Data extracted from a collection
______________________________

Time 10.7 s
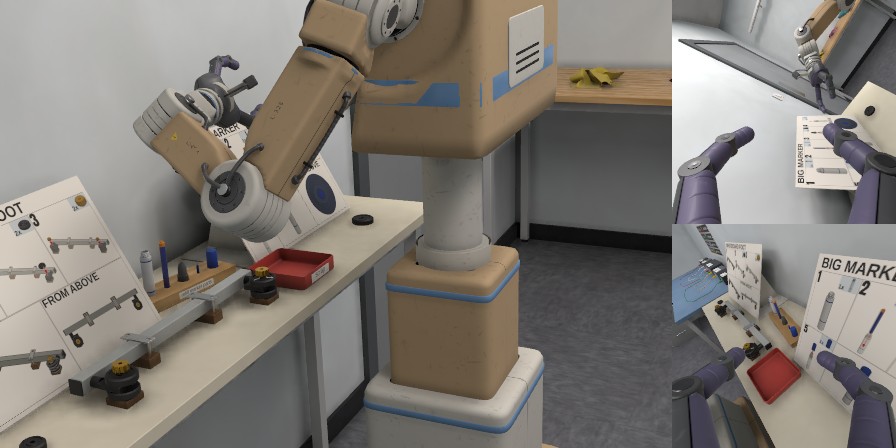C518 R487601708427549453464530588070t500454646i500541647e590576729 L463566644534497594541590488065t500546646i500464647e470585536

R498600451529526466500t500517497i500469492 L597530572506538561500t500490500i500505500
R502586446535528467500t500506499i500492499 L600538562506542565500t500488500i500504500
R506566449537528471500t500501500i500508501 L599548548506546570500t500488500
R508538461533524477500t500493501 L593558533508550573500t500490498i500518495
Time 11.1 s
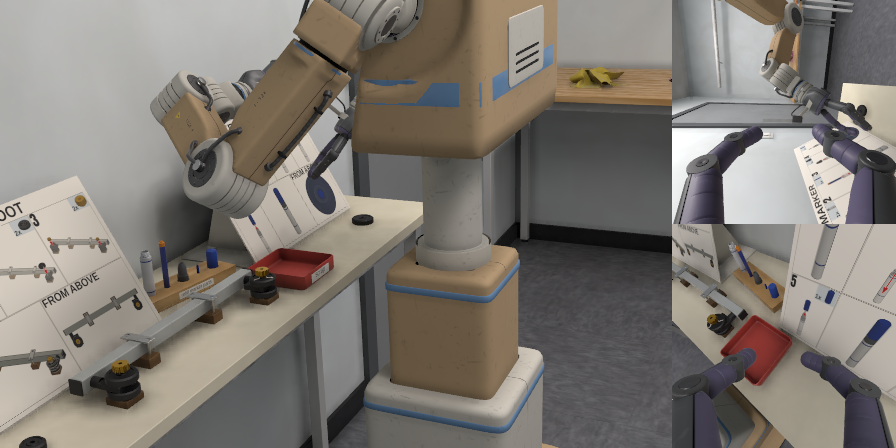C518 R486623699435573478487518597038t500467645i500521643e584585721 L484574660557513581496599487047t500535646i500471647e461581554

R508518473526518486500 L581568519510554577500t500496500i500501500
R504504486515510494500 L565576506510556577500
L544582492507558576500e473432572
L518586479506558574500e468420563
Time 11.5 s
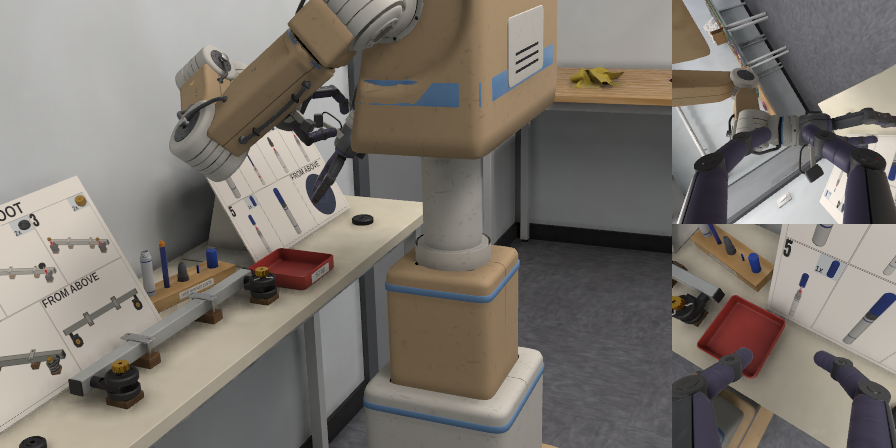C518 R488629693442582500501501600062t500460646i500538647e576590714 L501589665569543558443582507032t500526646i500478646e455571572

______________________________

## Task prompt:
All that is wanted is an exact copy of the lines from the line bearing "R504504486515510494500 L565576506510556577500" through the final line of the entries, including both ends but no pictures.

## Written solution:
R504504486515510494500 L565576506510556577500
L544582492507558576500e473432572
L518586479506558574500e468420563
Time 11.5 s
C518 R488629693442582500501501600062t500460646i500538647e576590714 L501589665569543558443582507032t500526646i500478646e455571572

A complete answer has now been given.